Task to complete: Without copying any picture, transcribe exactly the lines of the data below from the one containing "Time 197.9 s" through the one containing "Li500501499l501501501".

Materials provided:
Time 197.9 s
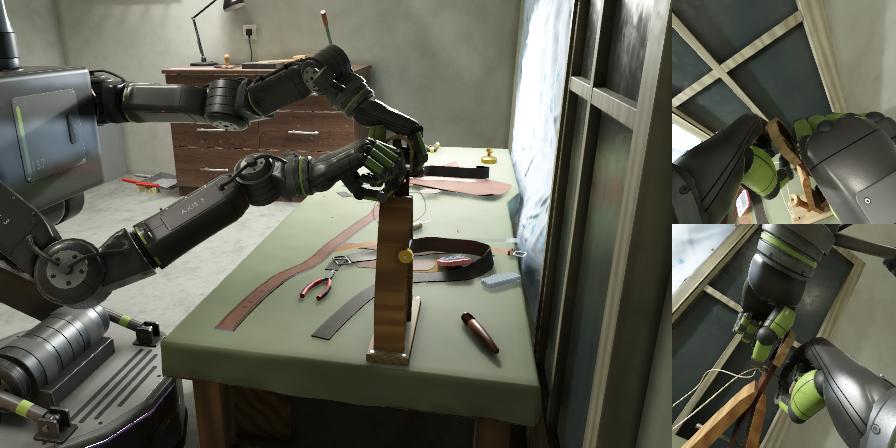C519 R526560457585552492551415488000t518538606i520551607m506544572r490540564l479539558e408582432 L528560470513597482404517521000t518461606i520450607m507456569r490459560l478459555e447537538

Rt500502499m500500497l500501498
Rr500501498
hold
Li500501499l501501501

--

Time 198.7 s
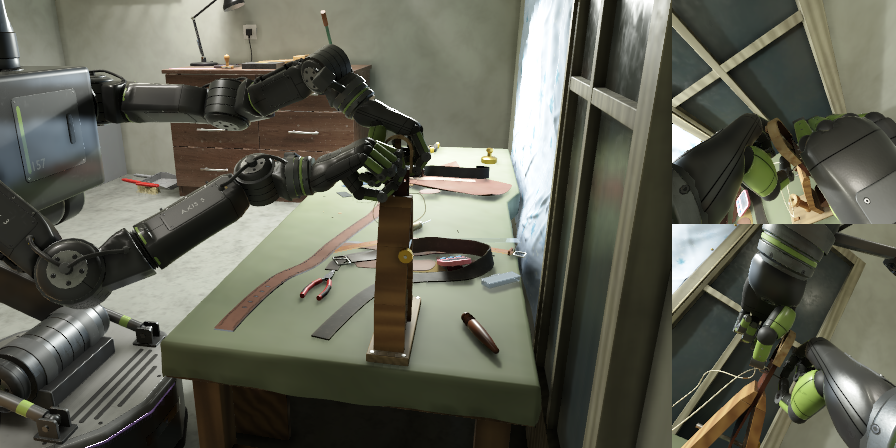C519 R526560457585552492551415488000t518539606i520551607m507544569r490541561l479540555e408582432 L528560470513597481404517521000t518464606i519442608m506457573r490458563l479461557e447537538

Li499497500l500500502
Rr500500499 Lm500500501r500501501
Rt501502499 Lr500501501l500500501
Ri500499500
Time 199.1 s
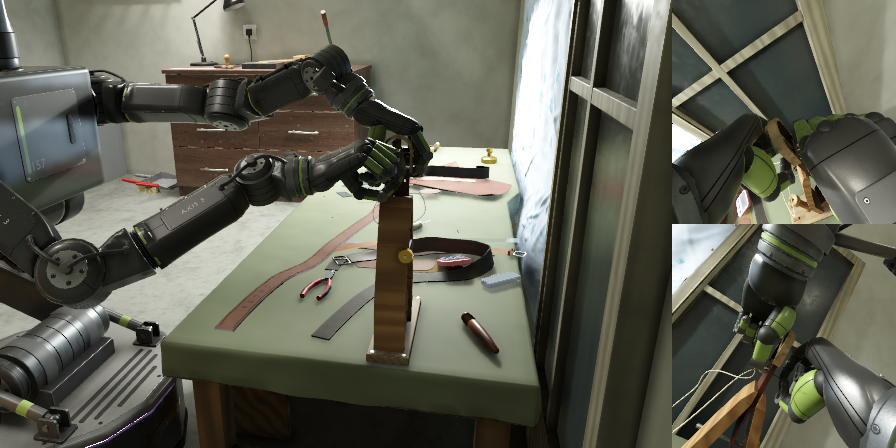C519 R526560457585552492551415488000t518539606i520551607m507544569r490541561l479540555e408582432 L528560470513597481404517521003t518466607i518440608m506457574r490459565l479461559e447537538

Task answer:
Time 197.9 s
C519 R526560457585552492551415488000t518538606i520551607m506544572r490540564l479539558e408582432 L528560470513597482404517521000t518461606i520450607m507456569r490459560l478459555e447537538

Rt500502499m500500497l500501498
Rr500501498
hold
Li500501499l501501501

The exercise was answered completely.